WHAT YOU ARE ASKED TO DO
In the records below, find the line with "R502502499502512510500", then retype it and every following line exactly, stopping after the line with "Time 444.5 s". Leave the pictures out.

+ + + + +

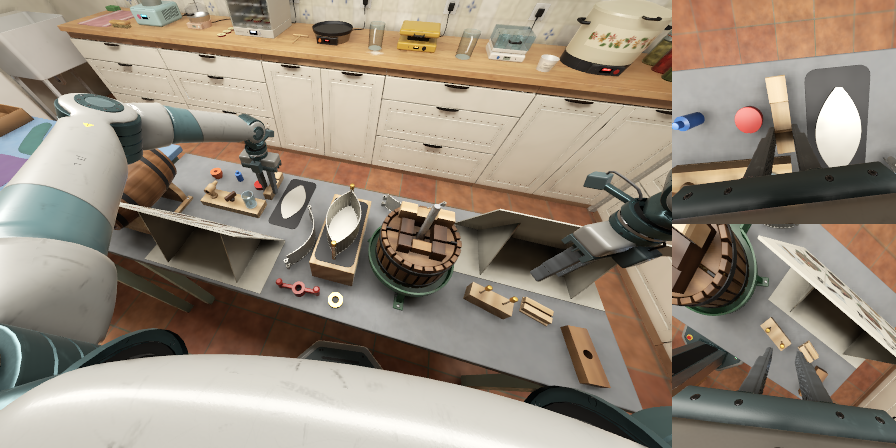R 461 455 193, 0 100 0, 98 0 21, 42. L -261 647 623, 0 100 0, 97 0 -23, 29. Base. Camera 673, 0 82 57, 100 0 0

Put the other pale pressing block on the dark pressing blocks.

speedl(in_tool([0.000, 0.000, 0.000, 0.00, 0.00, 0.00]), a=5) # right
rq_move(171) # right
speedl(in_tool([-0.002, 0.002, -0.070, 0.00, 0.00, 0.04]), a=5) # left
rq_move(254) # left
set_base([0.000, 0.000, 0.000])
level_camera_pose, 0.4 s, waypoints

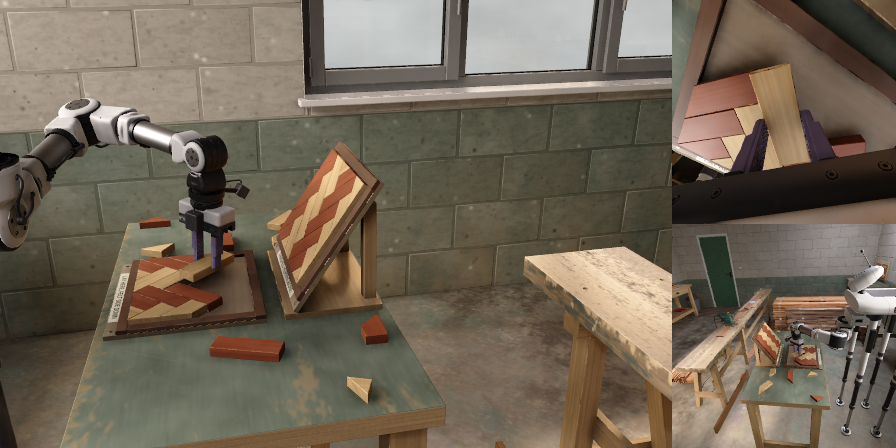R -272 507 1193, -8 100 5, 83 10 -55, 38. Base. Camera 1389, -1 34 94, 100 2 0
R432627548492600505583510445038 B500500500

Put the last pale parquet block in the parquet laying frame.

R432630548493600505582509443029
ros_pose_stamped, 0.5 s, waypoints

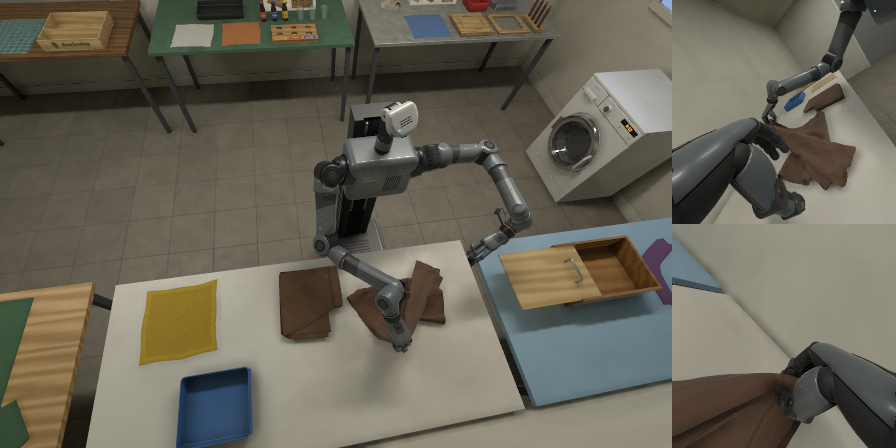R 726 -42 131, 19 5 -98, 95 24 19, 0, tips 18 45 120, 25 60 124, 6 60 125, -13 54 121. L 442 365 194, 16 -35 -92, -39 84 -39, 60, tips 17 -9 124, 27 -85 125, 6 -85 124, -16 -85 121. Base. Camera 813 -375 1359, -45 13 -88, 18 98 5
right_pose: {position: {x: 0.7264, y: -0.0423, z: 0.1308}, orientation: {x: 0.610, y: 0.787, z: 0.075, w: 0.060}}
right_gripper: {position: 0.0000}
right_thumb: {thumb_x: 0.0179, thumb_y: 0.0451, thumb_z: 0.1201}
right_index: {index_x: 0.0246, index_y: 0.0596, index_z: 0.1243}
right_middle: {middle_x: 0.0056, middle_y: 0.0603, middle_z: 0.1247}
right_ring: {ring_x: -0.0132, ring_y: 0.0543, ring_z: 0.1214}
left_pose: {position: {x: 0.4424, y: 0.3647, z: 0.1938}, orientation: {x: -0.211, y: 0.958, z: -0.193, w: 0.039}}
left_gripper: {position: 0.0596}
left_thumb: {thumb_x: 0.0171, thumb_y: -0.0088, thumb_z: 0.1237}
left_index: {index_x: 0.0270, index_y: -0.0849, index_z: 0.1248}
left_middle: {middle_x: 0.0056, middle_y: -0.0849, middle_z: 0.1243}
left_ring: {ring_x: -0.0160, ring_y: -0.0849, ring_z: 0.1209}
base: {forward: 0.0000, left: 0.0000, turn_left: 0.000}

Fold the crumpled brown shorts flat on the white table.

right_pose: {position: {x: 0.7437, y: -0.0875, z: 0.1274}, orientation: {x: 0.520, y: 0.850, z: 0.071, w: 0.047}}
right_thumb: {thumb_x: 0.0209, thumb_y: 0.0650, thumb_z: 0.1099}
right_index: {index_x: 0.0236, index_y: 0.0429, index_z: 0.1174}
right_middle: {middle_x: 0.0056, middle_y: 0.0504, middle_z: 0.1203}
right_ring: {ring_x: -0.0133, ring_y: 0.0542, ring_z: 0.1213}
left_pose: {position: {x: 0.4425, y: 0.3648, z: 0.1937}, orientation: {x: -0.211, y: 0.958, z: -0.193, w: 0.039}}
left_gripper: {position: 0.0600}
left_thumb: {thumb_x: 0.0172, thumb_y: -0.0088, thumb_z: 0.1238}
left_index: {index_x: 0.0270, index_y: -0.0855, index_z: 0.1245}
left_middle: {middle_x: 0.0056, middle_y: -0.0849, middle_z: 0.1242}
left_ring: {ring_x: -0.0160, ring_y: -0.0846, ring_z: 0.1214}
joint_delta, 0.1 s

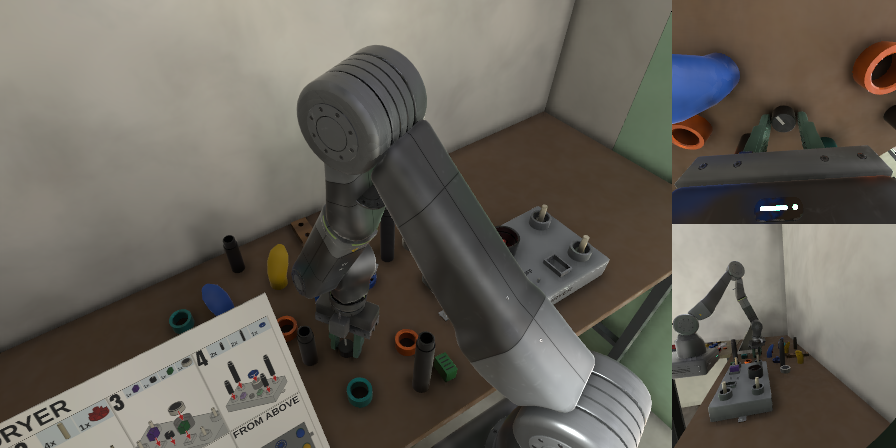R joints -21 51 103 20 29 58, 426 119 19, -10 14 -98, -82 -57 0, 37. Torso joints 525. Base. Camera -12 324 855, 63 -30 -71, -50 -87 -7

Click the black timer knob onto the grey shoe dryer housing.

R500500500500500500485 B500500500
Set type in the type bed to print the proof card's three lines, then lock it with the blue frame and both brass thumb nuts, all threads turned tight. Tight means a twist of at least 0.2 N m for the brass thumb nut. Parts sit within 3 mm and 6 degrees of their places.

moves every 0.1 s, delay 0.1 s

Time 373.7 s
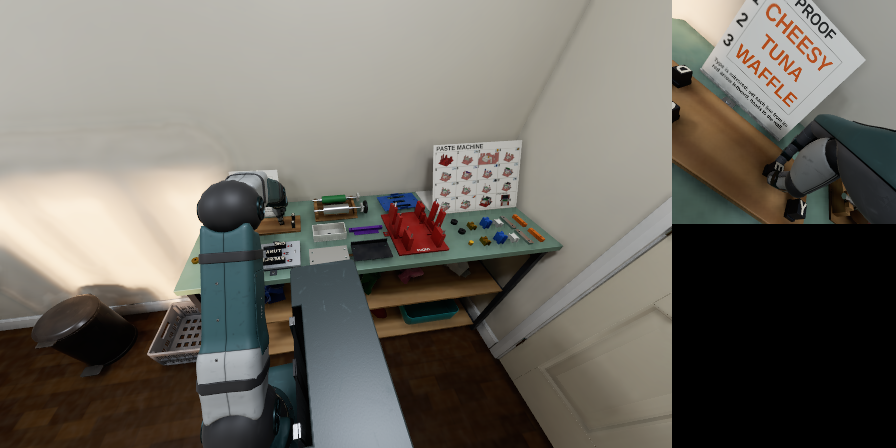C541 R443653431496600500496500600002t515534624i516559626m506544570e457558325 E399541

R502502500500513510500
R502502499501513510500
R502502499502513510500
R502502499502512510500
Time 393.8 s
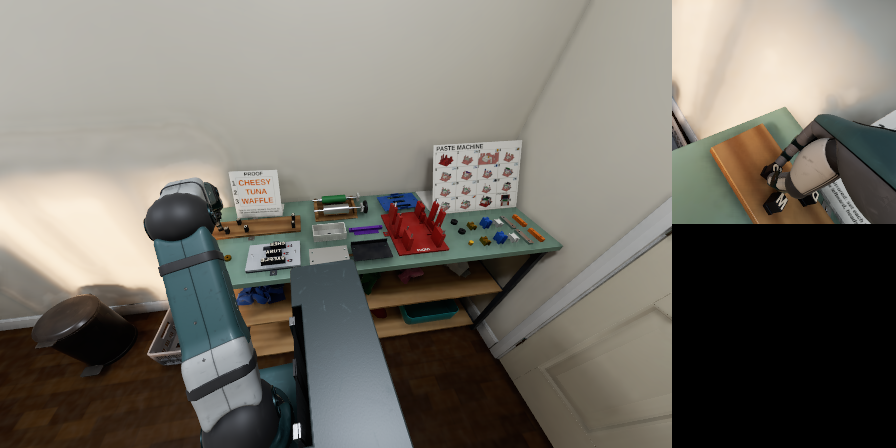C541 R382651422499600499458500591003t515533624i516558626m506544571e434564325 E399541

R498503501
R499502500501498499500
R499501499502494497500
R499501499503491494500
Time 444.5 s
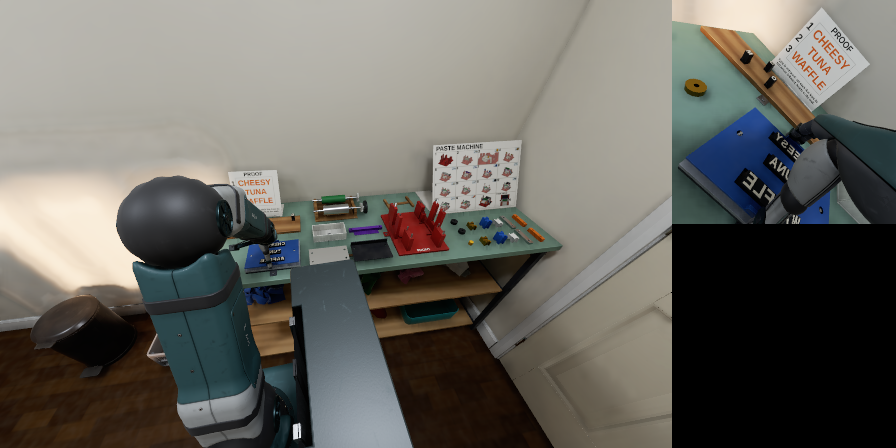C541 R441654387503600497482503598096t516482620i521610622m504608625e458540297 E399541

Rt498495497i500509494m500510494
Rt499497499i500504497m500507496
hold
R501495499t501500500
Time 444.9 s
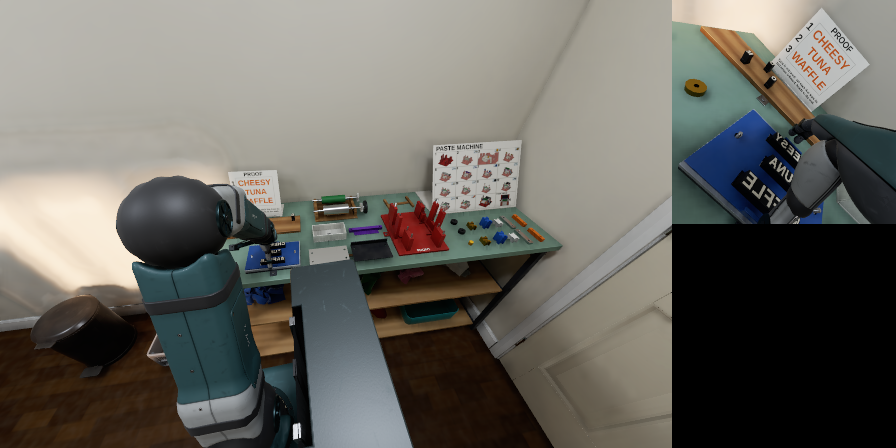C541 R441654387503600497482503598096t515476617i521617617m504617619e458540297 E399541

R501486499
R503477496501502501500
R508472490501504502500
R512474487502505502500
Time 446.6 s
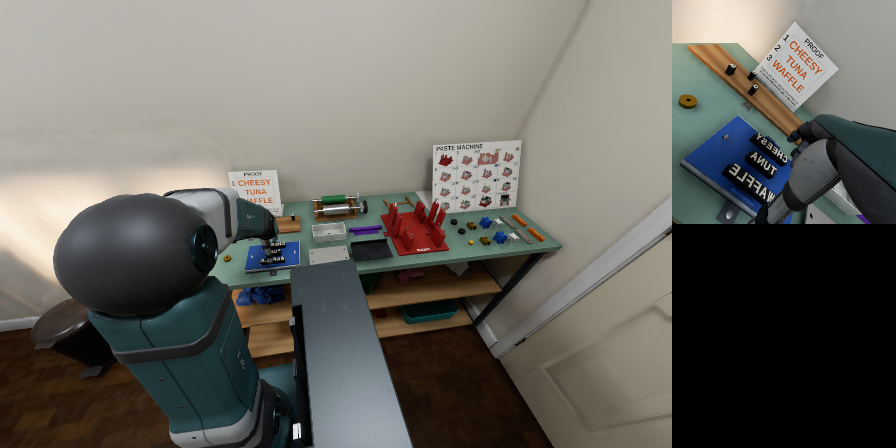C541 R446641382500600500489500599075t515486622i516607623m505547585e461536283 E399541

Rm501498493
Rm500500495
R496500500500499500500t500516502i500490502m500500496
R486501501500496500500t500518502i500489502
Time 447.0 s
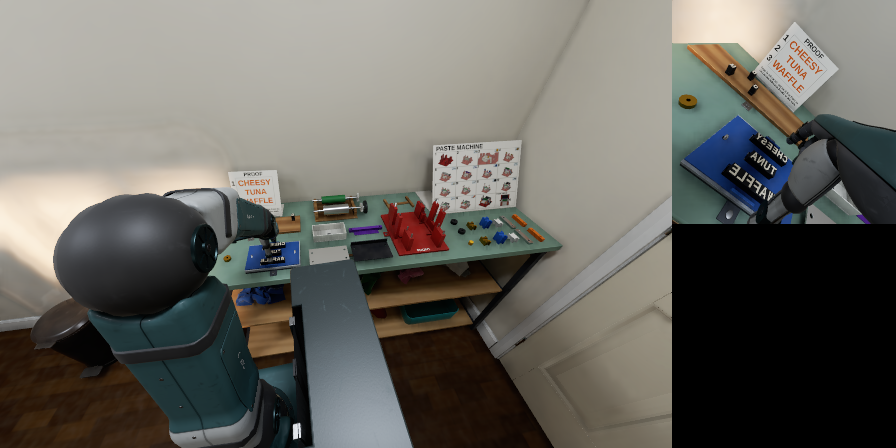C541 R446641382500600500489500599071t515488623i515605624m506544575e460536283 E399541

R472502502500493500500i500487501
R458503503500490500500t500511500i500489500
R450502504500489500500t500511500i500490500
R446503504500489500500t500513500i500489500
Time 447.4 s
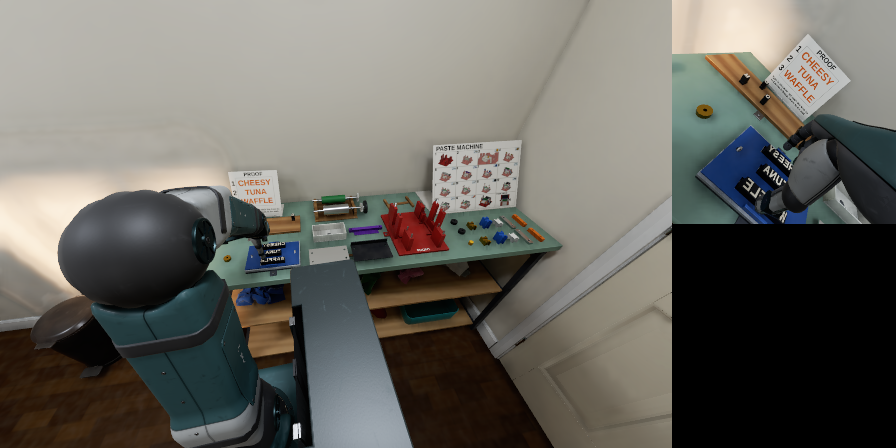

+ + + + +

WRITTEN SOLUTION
R502502499502512510500
Time 393.8 s
C541 R382651422499600499458500591003t515533624i516558626m506544571e434564325 E399541

R498503501
R499502500501498499500
R499501499502494497500
R499501499503491494500
Time 444.5 s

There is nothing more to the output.